CVE-2025-24729 is a security vulnerability classified as stored cross-site scripting (XSS) affecting the ElementInvader Addons for Elementor plugin, versions up to and including 1.3.3. The vulnerability stems from improper neutralization of user-supplied input during the generation of web pages, allowing malicious scripts to be injected and stored persistently within the affected website's content. When other users or administrators access the compromised pages, the malicious scripts execute in their browsers, potentially leading to session hijacking, credential theft, unauthorized actions, or distribution of malware. The flaw does not require authentication or user interaction beyond visiting the infected page, increasing its exploitation potential. The plugin is an add-on to Elementor, a widely used WordPress page builder, thus the vulnerability affects WordPress sites utilizing this specific plugin. No official patches or fixes are currently linked, and no known exploits have been reported in the wild as of the publication date. The vulnerability was reserved and published in January 2025 by Patchstack. The absence of a CVSS score necessitates an independent severity assessment based on impact and exploitability factors.
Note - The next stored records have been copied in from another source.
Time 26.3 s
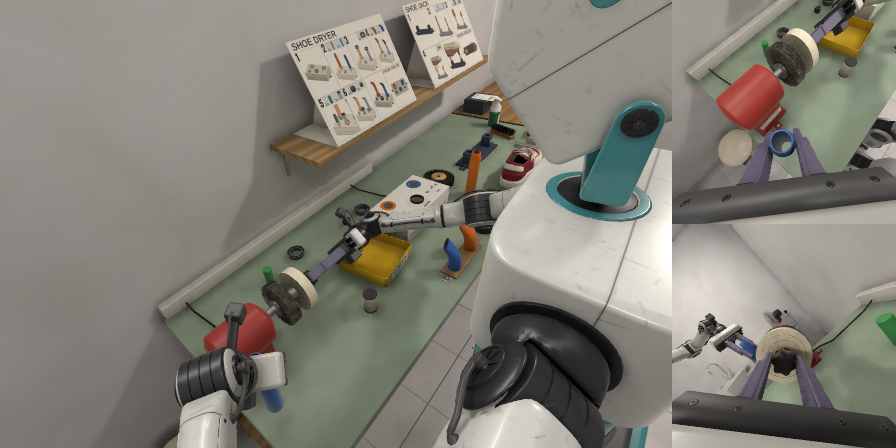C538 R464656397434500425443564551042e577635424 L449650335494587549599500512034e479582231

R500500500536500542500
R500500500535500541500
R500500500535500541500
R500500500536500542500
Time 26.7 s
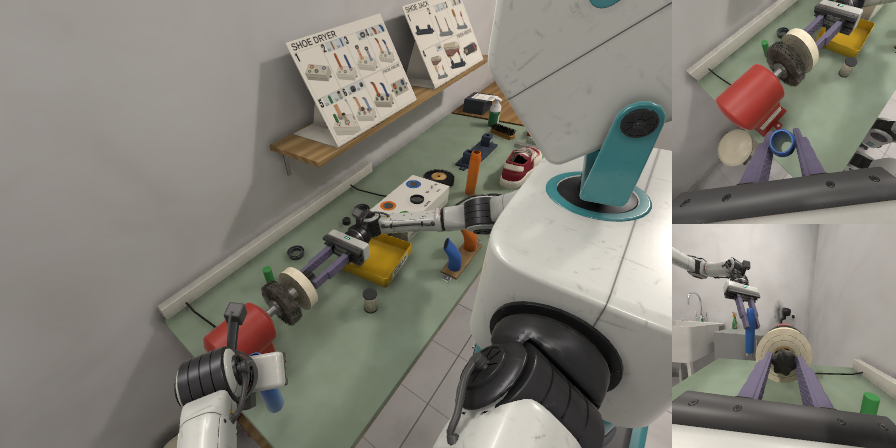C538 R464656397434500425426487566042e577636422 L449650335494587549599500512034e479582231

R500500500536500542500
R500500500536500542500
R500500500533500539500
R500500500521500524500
The impact of CVE-2025-24729 is significant for organizations using the ElementInvader Addons for Elementor plugin on their WordPress sites. Successful exploitation allows attackers to inject persistent malicious scripts that execute in the browsers of site visitors and administrators. This can lead to theft of sensitive information such as authentication cookies, enabling session hijacking and unauthorized access. Attackers may also deface websites, degrade user trust, or use the compromised sites as vectors for malware distribution. The vulnerability undermines the confidentiality, integrity, and availability of affected web applications. Given the widespread use of WordPress and Elementor plugins globally, many organizations, including businesses, government agencies, and non-profits, could be exposed. The ease of exploitation without authentication or complex prerequisites increases the risk of automated or targeted attacks. The absence of known exploits currently provides a window for proactive mitigation before widespread abuse occurs.

To mitigate CVE-2025-24729, organizations should immediately verify if they use the ElementInvader Addons for Elementor plugin and identify the installed version. If the version is 1.3.3 or earlier, they should seek official patches or updates from the vendor as soon as they become available and apply them promptly. In the absence of an official patch, temporarily disabling or uninstalling the plugin can prevent exploitation. Web application firewalls (WAFs) should be configured to detect and block common XSS attack patterns targeting this plugin. Additionally, implementing strict Content Security Policy (CSP) headers can reduce the impact of injected scripts by restricting script execution sources. Site administrators should audit user-generated content and inputs handled by the plugin for suspicious code and sanitize or remove any malicious entries. Regular backups and monitoring for unusual site behavior will aid in rapid recovery and detection. Educating site administrators about the risks of XSS and safe plugin management practices is also recommended.